2026-27 PR Calendar: Interactive + Downloadable for Smarter Campaigns




Ever wonder how your competitor landed that PR coverage so quickly?

Chances are, they used a content calendar and were planning way in advance.

And although it’s important to stay flexible for tactics like reactive PR, planning is still essential in any PR strategy.

In this post, we’ll walk you through setting up your own PR calendar to help you get the most coverage possible, and we’ll also share our interactive (and downloadable) calendar with over 650 verified events globally that all teams should use.

Interactive PR Calendar for 2026-27

We’ve built an interactive PR calendar featuring over 650 verified key events and holidays across various industries in the US and the UK.

It defaults to the current month, but you can use filters to adjust. (Learn how we built it.)

But a calendar is nothing without understanding how to use it.

Using and Managing Our PR Calendar

This PR calendar is designed to save you time and help you plan smarter campaigns.

Here’s how to get the most out of it:

Filter by region

Use the US, UK, and Global buttons to narrow the calendar to the dates most relevant to your audience.

region buttons

If you’re running a campaign for a UK brand, filter to UK and Global to remove US-specific days that won’t resonate.

Filter by type

The calendar includes three types of entries: Holidays, Awareness Months, and Seasons.

types of campaigns

If you’re a health brand, switch to Awareness Months to instantly see every relevant observance.
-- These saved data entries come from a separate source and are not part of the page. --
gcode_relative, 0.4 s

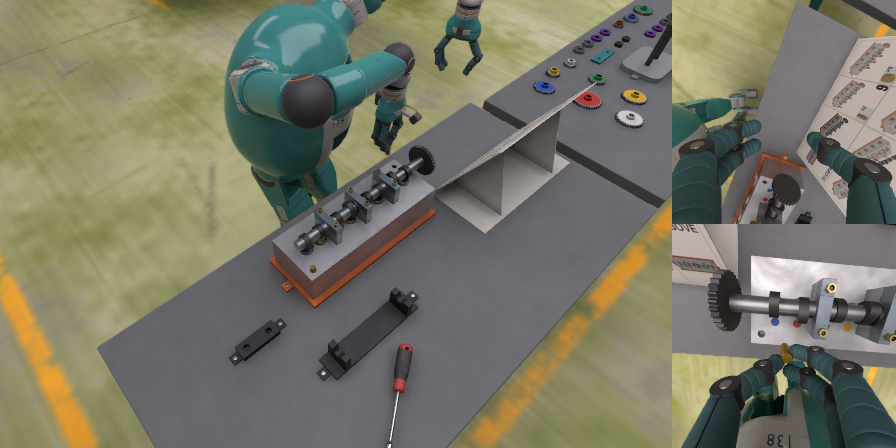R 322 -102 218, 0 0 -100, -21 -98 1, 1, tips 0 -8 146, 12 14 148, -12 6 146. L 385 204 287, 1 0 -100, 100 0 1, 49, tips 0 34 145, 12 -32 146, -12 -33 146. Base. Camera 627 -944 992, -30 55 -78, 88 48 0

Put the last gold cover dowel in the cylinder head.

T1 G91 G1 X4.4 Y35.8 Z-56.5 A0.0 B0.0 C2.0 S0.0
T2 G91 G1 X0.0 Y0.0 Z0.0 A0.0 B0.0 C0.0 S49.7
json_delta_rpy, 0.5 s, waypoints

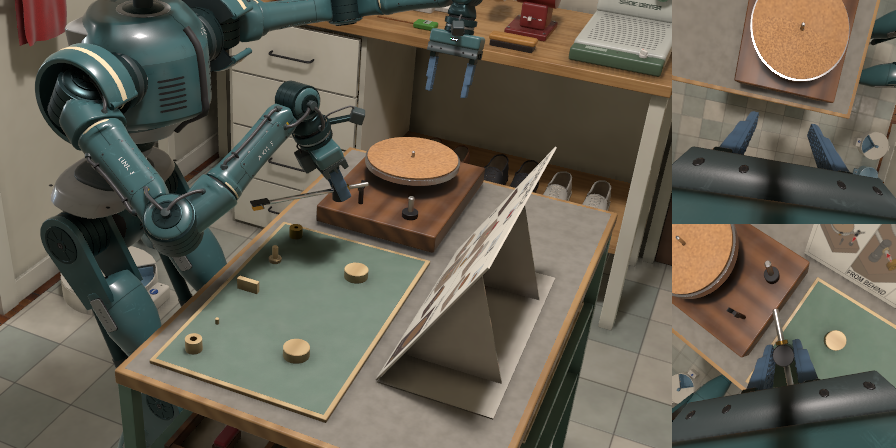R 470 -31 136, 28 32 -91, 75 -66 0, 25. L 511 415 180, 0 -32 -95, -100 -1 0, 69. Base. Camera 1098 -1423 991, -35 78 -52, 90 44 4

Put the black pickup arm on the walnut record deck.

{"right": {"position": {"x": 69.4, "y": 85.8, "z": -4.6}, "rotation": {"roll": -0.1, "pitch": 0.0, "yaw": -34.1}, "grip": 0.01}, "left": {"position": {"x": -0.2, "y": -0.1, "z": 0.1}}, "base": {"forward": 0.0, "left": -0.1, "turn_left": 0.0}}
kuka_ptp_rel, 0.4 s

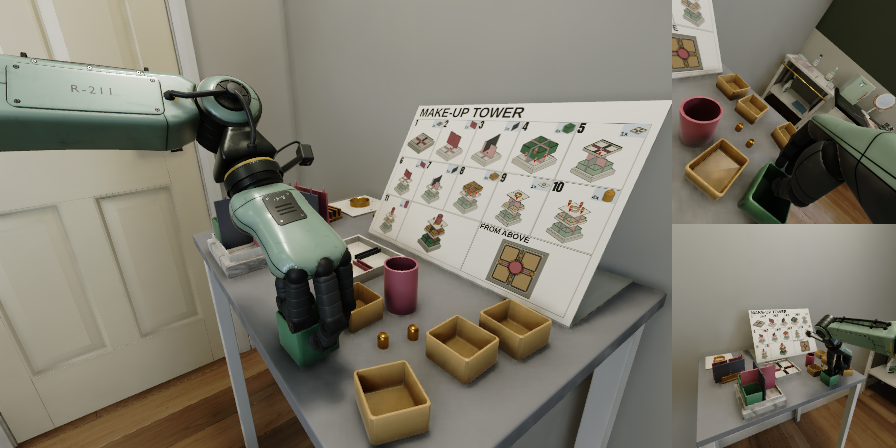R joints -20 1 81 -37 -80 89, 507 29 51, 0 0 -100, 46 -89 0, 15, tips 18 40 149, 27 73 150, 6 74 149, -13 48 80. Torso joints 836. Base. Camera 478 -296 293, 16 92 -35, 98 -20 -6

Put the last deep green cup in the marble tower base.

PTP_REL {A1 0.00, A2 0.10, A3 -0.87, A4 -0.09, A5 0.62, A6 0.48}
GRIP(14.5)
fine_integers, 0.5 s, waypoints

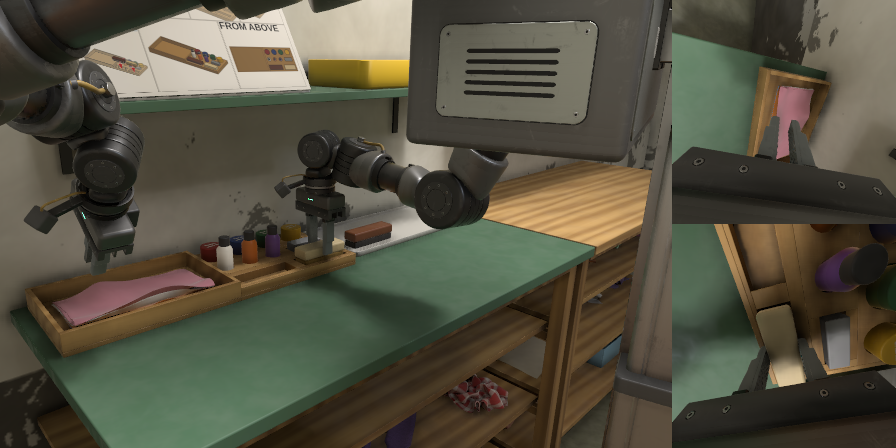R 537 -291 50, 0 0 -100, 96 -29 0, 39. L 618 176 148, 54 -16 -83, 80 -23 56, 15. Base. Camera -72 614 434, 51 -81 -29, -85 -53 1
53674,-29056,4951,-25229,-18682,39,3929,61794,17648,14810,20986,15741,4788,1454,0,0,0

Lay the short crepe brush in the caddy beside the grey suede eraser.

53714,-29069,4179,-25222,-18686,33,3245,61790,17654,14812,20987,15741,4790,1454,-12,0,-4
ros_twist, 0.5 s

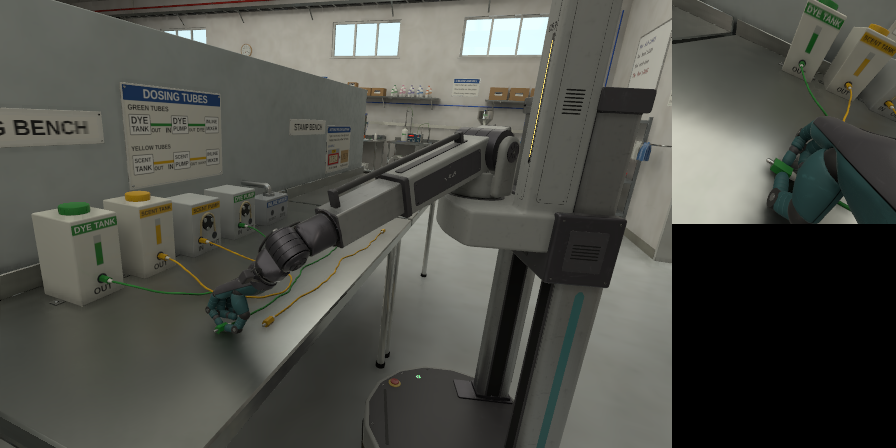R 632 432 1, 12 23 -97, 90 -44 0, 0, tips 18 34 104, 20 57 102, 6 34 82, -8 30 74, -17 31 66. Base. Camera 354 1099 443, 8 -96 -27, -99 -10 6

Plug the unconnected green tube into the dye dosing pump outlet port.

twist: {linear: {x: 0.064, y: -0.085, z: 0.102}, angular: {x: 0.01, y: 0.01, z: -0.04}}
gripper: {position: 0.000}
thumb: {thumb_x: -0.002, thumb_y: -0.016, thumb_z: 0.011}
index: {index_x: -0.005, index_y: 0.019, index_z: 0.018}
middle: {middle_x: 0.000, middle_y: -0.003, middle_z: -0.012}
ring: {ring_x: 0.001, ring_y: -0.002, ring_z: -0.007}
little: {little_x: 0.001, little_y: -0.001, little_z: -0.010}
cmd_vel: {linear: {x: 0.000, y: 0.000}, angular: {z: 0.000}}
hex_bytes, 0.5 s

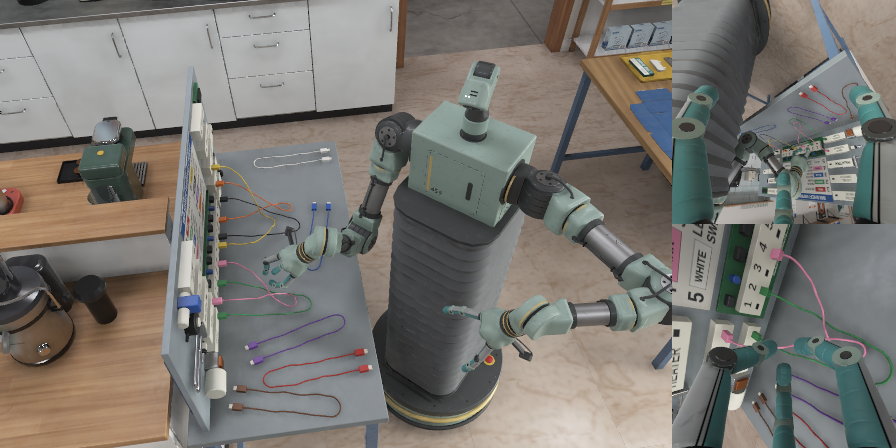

If you’re planning seasonal content, switch to Seasons to see when allergy season starts, when back-to-school kicks off, or when holiday shopping season begins.

Filter by month

The calendar defaults to the current month, so you can immediately see what’s coming up.

months

Switch to a future month to start planning ahead, which is exactly what good PR requires (even if you have a reactive element).

Search by keyword

Type any topic into the search bar: “mental health,” “food,” “dog,” “cancer,” and the calendar instantly filters to matching entries.

search by keyword

This is the fastest way to find every date relevant to your brand or client.

Download the CSV

Every filtered view is downloadable.

download csv

Set your filters first, then hit Download CSV to get a clean spreadsheet of exactly the dates you need.

Drop it straight into your editorial calendar or outreach planning tool.

How Far in Advance Should You Pitch for Each PR Calendar Date?

Knowing that a date is coming isn’t enough; you need to pitch at the right time for each media type.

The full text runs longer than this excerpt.